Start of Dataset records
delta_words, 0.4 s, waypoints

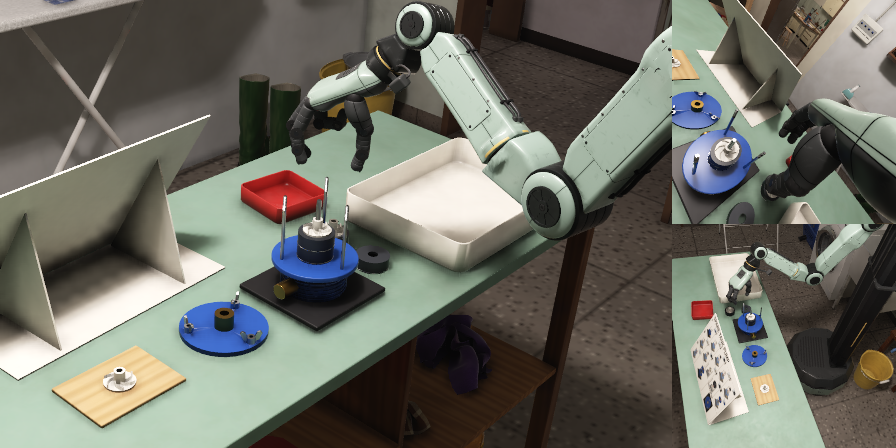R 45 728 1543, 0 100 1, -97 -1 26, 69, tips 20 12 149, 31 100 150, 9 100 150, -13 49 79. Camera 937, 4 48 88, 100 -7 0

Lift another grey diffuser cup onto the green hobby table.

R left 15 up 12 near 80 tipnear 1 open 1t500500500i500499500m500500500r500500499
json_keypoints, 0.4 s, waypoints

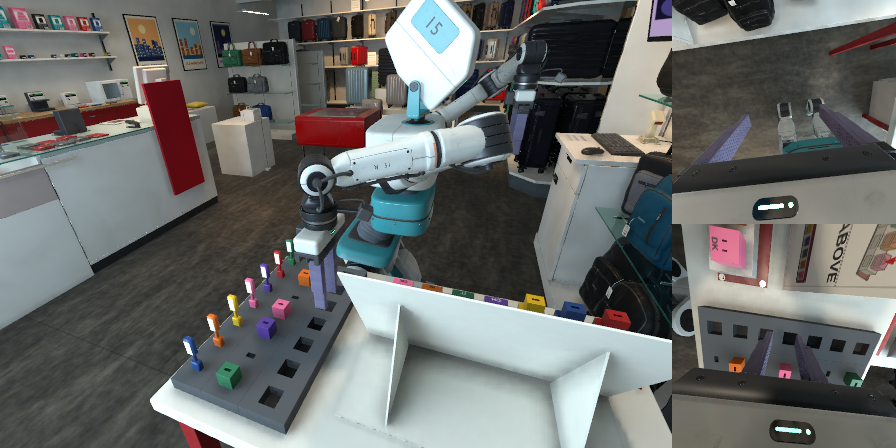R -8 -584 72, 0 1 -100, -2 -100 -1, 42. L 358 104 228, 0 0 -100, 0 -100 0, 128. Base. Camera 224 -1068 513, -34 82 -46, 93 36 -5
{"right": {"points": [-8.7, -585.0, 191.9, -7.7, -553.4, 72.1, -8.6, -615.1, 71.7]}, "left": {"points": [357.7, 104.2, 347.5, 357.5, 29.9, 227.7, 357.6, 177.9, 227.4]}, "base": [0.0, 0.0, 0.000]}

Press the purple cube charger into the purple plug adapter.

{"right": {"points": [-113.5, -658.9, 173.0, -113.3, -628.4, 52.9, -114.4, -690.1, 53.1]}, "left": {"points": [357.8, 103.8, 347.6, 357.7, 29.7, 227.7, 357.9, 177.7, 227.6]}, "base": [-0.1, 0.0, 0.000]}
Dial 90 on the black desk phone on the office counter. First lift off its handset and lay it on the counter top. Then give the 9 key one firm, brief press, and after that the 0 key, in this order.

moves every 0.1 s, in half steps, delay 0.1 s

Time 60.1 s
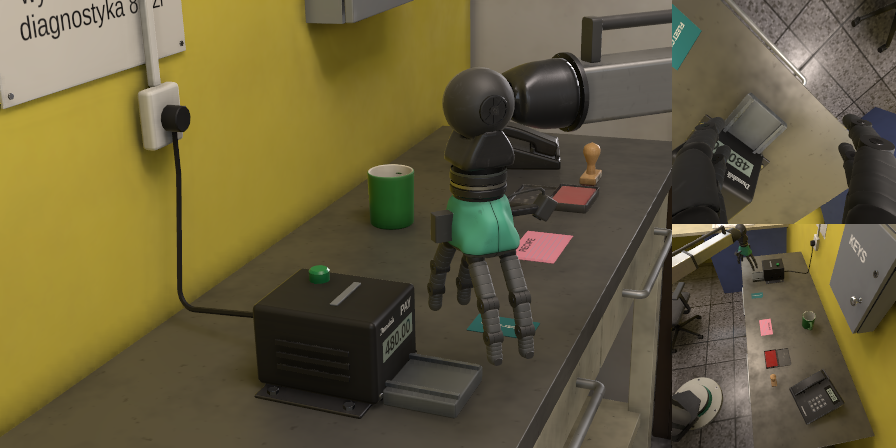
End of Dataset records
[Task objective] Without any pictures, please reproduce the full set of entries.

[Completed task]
delta_words, 0.4 s, waypoints

R 45 728 1543, 0 100 1, -97 -1 26, 69, tips 20 12 149, 31 100 150, 9 100 150, -13 49 79. Camera 937, 4 48 88, 100 -7 0

Lift another grey diffuser cup onto the green hobby table.

R left 15 up 12 near 80 tipnear 1 open 1t500500500i500499500m500500500r500500499
json_keypoints, 0.4 s, waypoints

R -8 -584 72, 0 1 -100, -2 -100 -1, 42. L 358 104 228, 0 0 -100, 0 -100 0, 128. Base. Camera 224 -1068 513, -34 82 -46, 93 36 -5
{"right": {"points": [-8.7, -585.0, 191.9, -7.7, -553.4, 72.1, -8.6, -615.1, 71.7]}, "left": {"points": [357.7, 104.2, 347.5, 357.5, 29.9, 227.7, 357.6, 177.9, 227.4]}, "base": [0.0, 0.0, 0.000]}

Press the purple cube charger into the purple plug adapter.

{"right": {"points": [-113.5, -658.9, 173.0, -113.3, -628.4, 52.9, -114.4, -690.1, 53.1]}, "left": {"points": [357.8, 103.8, 347.6, 357.7, 29.7, 227.7, 357.9, 177.7, 227.6]}, "base": [-0.1, 0.0, 0.000]}
Dial 90 on the black desk phone on the office counter. First lift off its handset and lay it on the counter top. Then give the 9 key one firm, brief press, and after that the 0 key, in this order.

moves every 0.1 s, in half steps, delay 0.1 s

Time 60.1 s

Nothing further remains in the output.